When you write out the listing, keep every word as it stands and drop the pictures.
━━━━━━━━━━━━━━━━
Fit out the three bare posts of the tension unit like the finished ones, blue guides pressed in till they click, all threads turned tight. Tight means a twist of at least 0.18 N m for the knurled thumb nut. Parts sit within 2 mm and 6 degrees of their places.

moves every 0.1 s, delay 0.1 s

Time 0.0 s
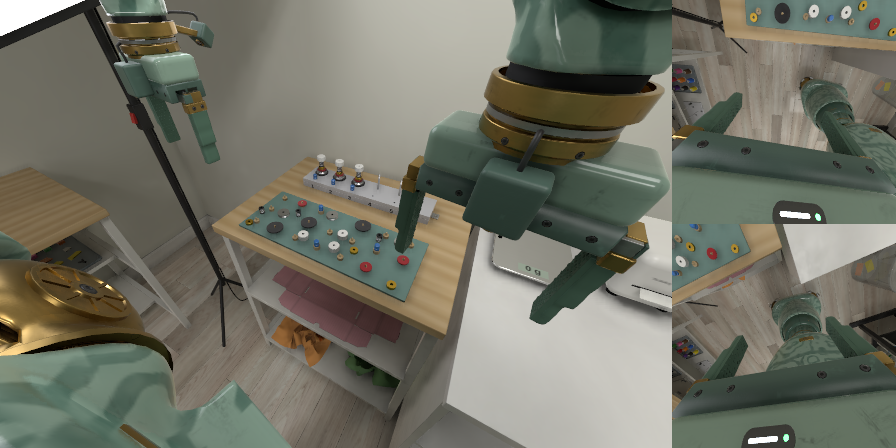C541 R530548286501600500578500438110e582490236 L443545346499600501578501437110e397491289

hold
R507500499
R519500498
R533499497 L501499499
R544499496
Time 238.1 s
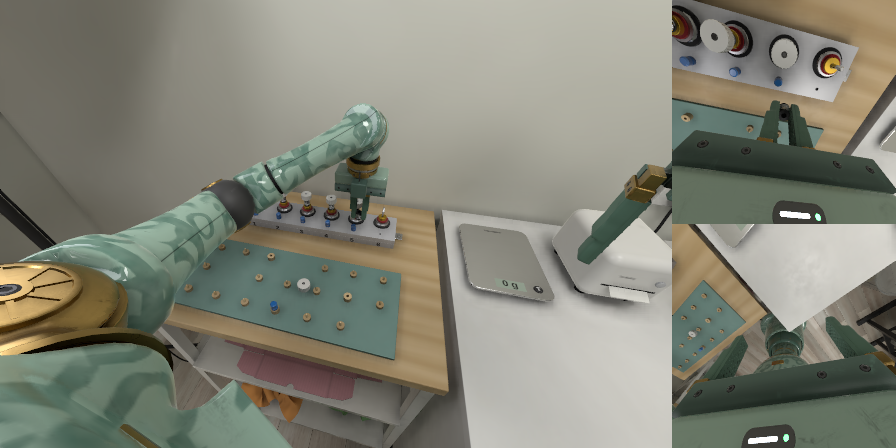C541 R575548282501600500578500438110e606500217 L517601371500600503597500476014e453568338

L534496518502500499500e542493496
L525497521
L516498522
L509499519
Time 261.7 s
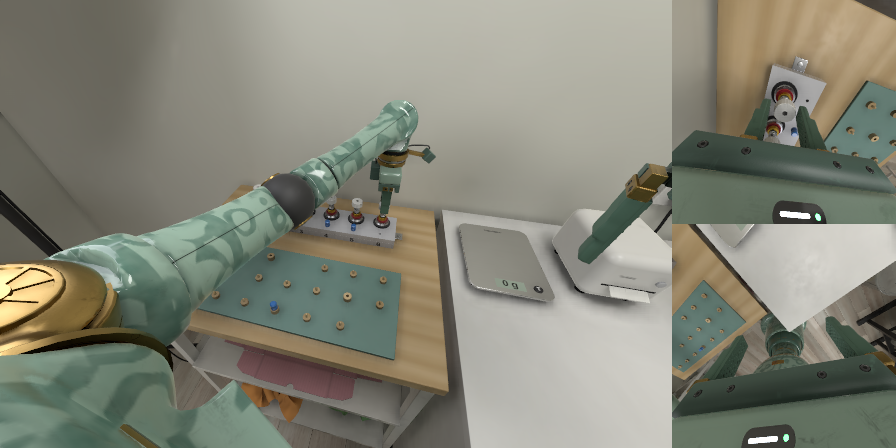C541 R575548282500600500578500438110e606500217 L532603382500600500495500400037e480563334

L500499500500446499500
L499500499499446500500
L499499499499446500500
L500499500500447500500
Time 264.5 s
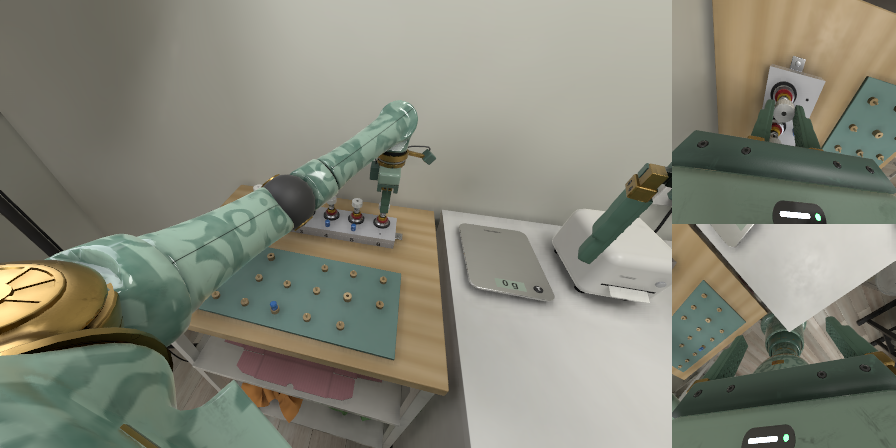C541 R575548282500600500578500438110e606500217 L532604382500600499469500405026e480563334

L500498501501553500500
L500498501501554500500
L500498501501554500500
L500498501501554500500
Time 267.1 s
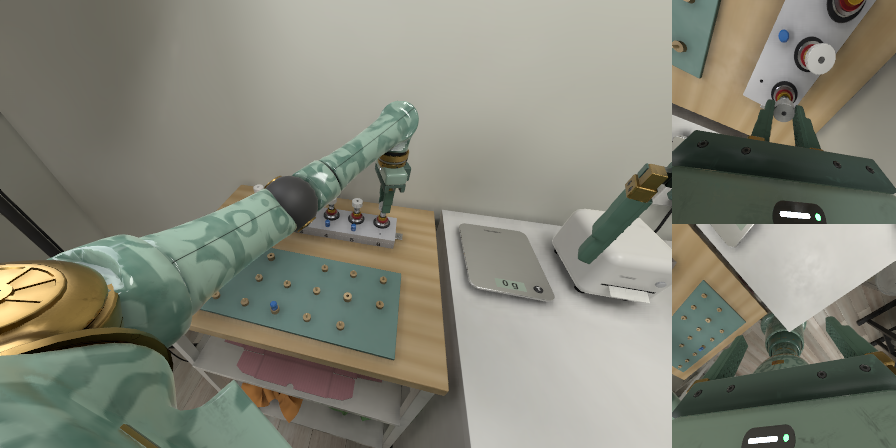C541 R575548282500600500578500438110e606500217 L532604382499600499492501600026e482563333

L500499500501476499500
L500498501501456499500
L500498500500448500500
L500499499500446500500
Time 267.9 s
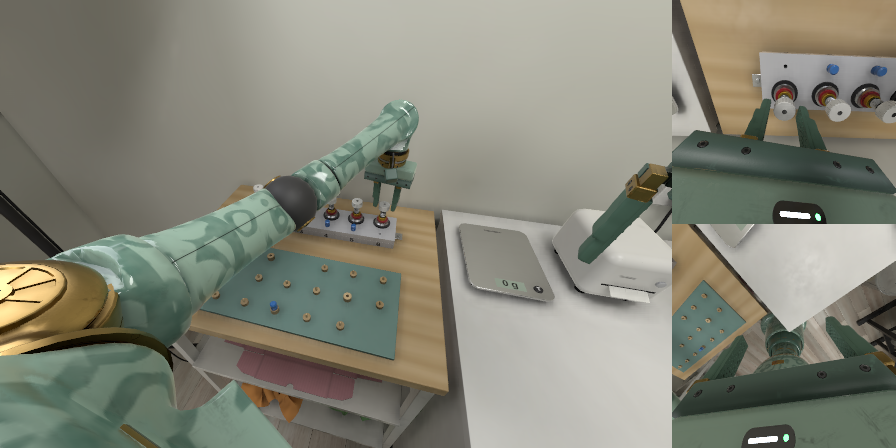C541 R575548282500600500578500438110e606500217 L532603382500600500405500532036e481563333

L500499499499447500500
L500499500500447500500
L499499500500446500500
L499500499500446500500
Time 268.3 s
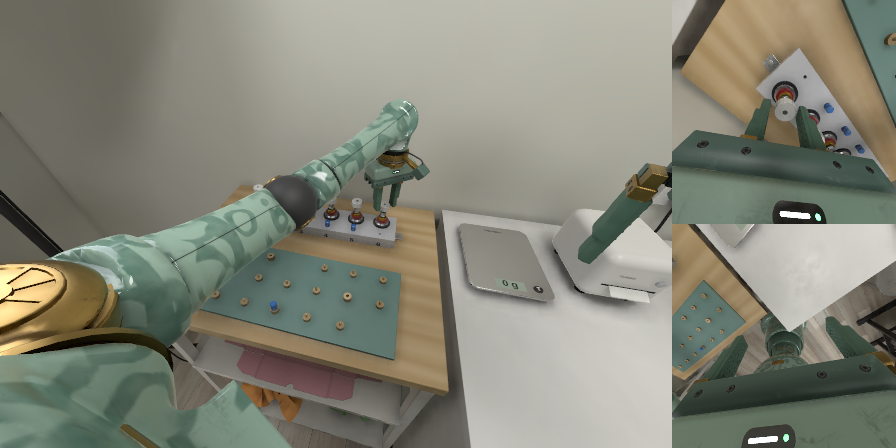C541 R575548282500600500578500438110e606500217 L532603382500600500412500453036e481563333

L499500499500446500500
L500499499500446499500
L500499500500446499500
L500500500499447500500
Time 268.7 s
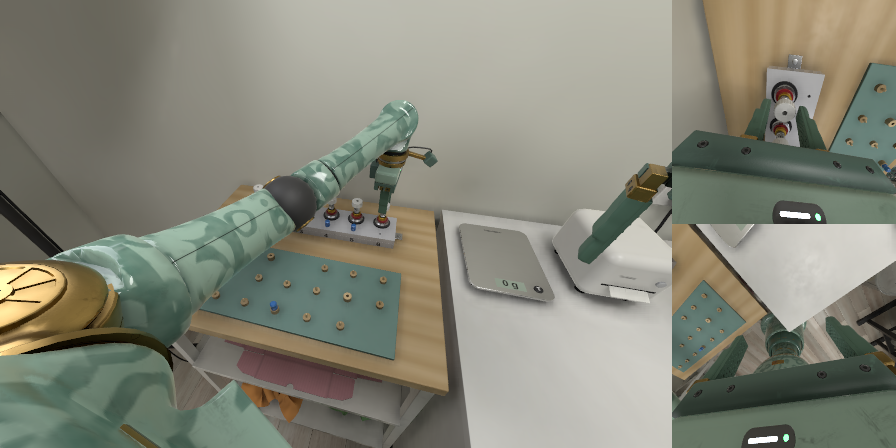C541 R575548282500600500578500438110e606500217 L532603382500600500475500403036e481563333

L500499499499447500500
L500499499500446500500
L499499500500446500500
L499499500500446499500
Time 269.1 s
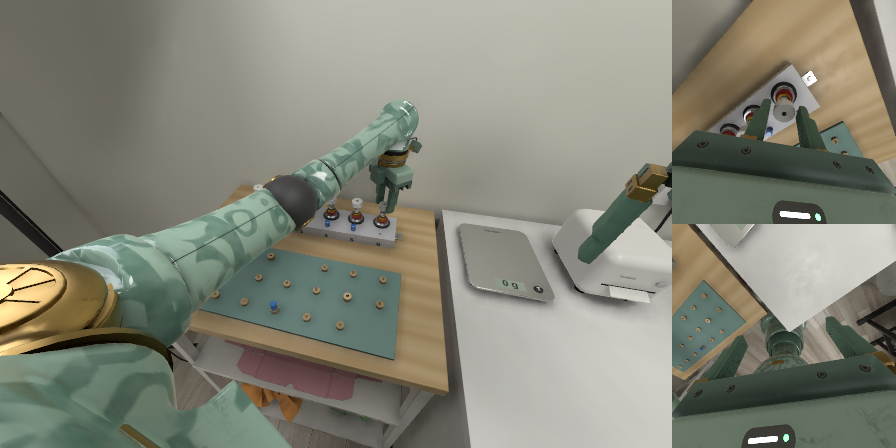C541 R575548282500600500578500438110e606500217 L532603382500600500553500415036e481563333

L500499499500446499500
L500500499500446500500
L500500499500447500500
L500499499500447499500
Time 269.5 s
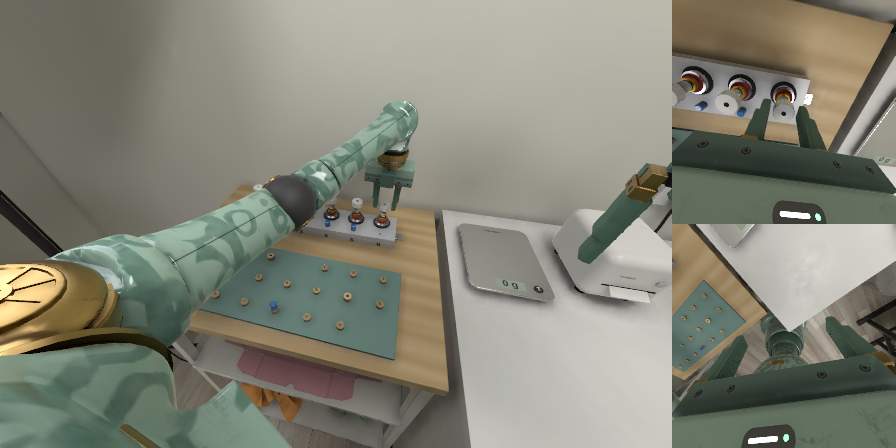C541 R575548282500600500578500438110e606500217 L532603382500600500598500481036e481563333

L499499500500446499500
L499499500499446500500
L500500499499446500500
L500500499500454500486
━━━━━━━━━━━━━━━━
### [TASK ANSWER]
Fit out the three bare posts of the tension unit like the finished ones, blue guides pressed in till they click, all threads turned tight. Tight means a twist of at least 0.18 N m for the knurled thumb nut. Parts sit within 2 mm and 6 degrees of their places.

moves every 0.1 s, delay 0.1 s

Time 0.0 s
C541 R530548286501600500578500438110e582490236 L443545346499600501578501437110e397491289

hold
R507500499
R519500498
R533499497 L501499499
R544499496
Time 238.1 s
C541 R575548282501600500578500438110e606500217 L517601371500600503597500476014e453568338

L534496518502500499500e542493496
L525497521
L516498522
L509499519
Time 261.7 s
C541 R575548282500600500578500438110e606500217 L532603382500600500495500400037e480563334

L500499500500446499500
L499500499499446500500
L499499499499446500500
L500499500500447500500
Time 264.5 s
C541 R575548282500600500578500438110e606500217 L532604382500600499469500405026e480563334

L500498501501553500500
L500498501501554500500
L500498501501554500500
L500498501501554500500
Time 267.1 s
C541 R575548282500600500578500438110e606500217 L532604382499600499492501600026e482563333

L500499500501476499500
L500498501501456499500
L500498500500448500500
L500499499500446500500
Time 267.9 s
C541 R575548282500600500578500438110e606500217 L532603382500600500405500532036e481563333

L500499499499447500500
L500499500500447500500
L499499500500446500500
L499500499500446500500
Time 268.3 s
C541 R575548282500600500578500438110e606500217 L532603382500600500412500453036e481563333

L499500499500446500500
L500499499500446499500
L500499500500446499500
L500500500499447500500
Time 268.7 s
C541 R575548282500600500578500438110e606500217 L532603382500600500475500403036e481563333

L500499499499447500500
L500499499500446500500
L499499500500446500500
L499499500500446499500
Time 269.1 s
C541 R575548282500600500578500438110e606500217 L532603382500600500553500415036e481563333

L500499499500446499500
L500500499500446500500
L500500499500447500500
L500499499500447499500
Time 269.5 s
C541 R575548282500600500578500438110e606500217 L532603382500600500598500481036e481563333

L499499500500446499500
L499499500499446500500
L500500499499446500500
L500500499500454500486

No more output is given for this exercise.